Serena Cole

Personal information
- Born: 26 June 2004 (age 22)

Sport
- Sport: Athletics
- Event: Sprint
- Club: 1. MVP 2. Swept

Medal record
Women's athletics
Representing Jamaica
World Relays
| Silver medal – second place | 2025 Guangzhou | Mixed relay |
World U20 Championships
| Gold medal – first place | 2021 Nairobi | 4×100 m relay |
| Gold medal – first place | 2022 Cali | 4×100 m relay |
| Silver medal – second place | 2022 Cali | 100 m |
Junior Pan American Games
| Gold medal – first place | 2025 Asunción | 4×100 m relay |
CARIFTA Games Junior (U20)
| Gold medal – first place | 2022 Kingston | Long jump |
| Gold medal – first place | 2022 Kingston | 4x100m relay |

= Serena Cole =

Jamaican sprinter

Serena Cole (born 26 June 2004) is a Jamaican sprinter. A multiple-time medalist at the World Athletics U20 Championships, she was a member of the Jamaican women's 4 x 100 metres relay team that ran world U20 records in 2021 and 2022. Cole made her senior international debut for Jamaica at the 2025 World Athletics Relays, winning a silver medal in the mixed 4 x 100 metres relay.

==Early life==
She attended Edwin Allen High School in Clarendon, Jamaica.

==Career==
 She was a member of the Jamaican women's 4 x 100 metres relay team that ran a new world U20 record of 42.94 at the 2021 World Athletics U20 Championships in Nairobi.

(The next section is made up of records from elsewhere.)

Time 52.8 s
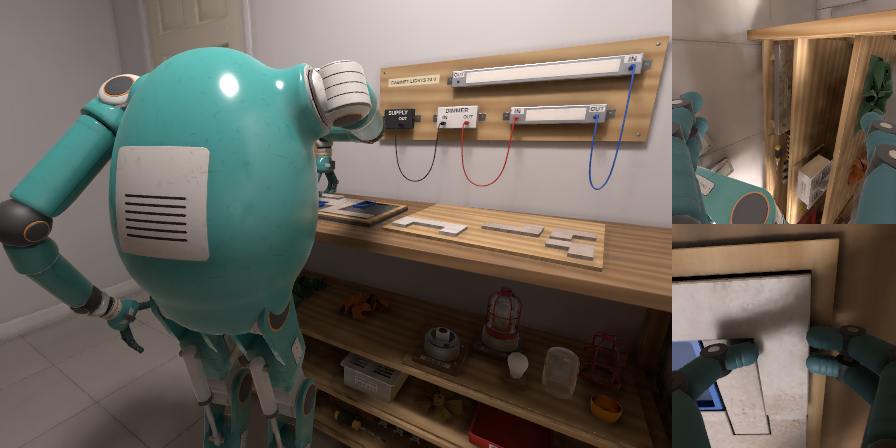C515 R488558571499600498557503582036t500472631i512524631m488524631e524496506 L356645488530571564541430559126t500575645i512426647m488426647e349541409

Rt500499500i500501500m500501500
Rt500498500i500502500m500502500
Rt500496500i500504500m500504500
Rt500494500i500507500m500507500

She was a member of the Jamaican team which won the 4 x 100 metre relay at the 2022 CARIFTA Games with a time of 42.58 to break the under-20 world record, however, the time wasn't ratified due to JADCO personnel failing to test all four members of the team. She also won the long jump title at the championships.

She was a silver medalist in the 100 metres behind compatriot Tina Clayton in the 100 metre at the 2022 World Athletics U20 Championships. She then teamed up with Clayton, Kerrica Hill and Tia Clayton to win gold in the 4 x 100 metres at the championships, and broke the world U20 record with 42.59 s to win gold.

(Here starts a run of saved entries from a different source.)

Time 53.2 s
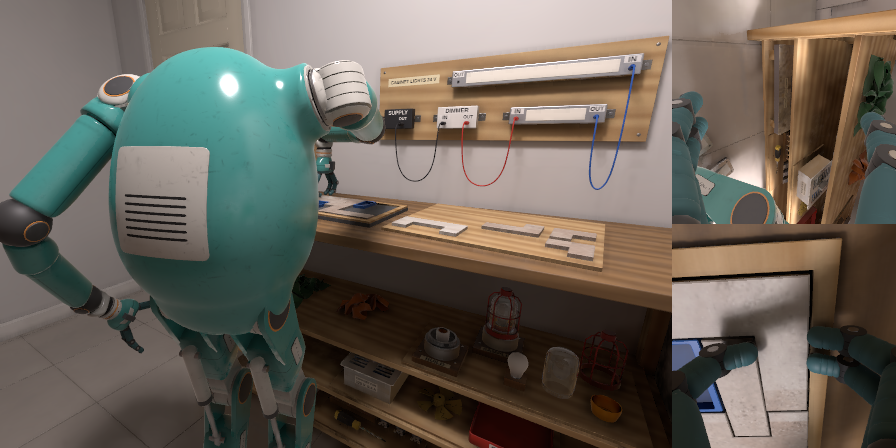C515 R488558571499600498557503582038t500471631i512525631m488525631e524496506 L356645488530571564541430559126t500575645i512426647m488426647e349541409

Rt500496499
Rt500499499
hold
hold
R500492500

She won the U20 100m at the Jamaican Carifa Games Trials in March however she missed the Games due to a hamstring injury. In 2023, she signed a shoe contract with Nike and joined the MVP Track Club under coach Stephen Francis.

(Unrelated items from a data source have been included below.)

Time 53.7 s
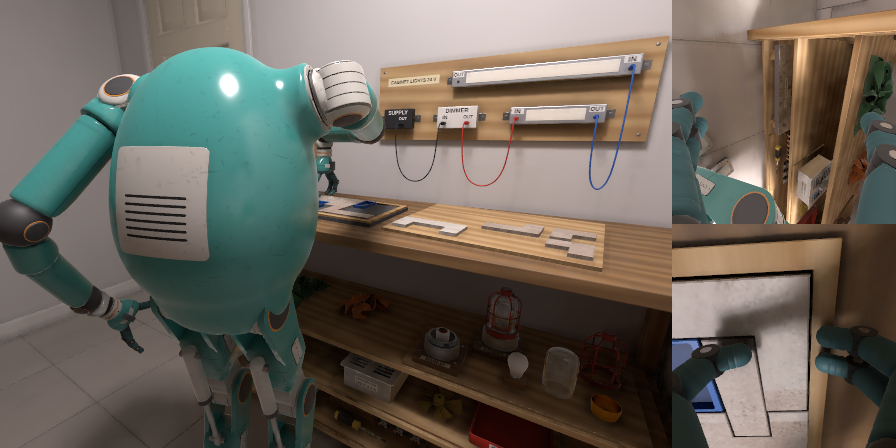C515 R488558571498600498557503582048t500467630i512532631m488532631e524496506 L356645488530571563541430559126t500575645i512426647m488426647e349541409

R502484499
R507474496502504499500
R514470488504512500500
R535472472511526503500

She was a silver medalist at the inaugural mixed 4 x 100 metres relay with the Jamaican team at the 2025 World Athletics Relays in China, running the final alongside Krystal Sloley, Bryan Levell, and Javari Thomas.

Cole ran a personal best 7.14 seconds for the 60 metres (+1.4) at the 2026 Gibson McCook Relays in Kingston.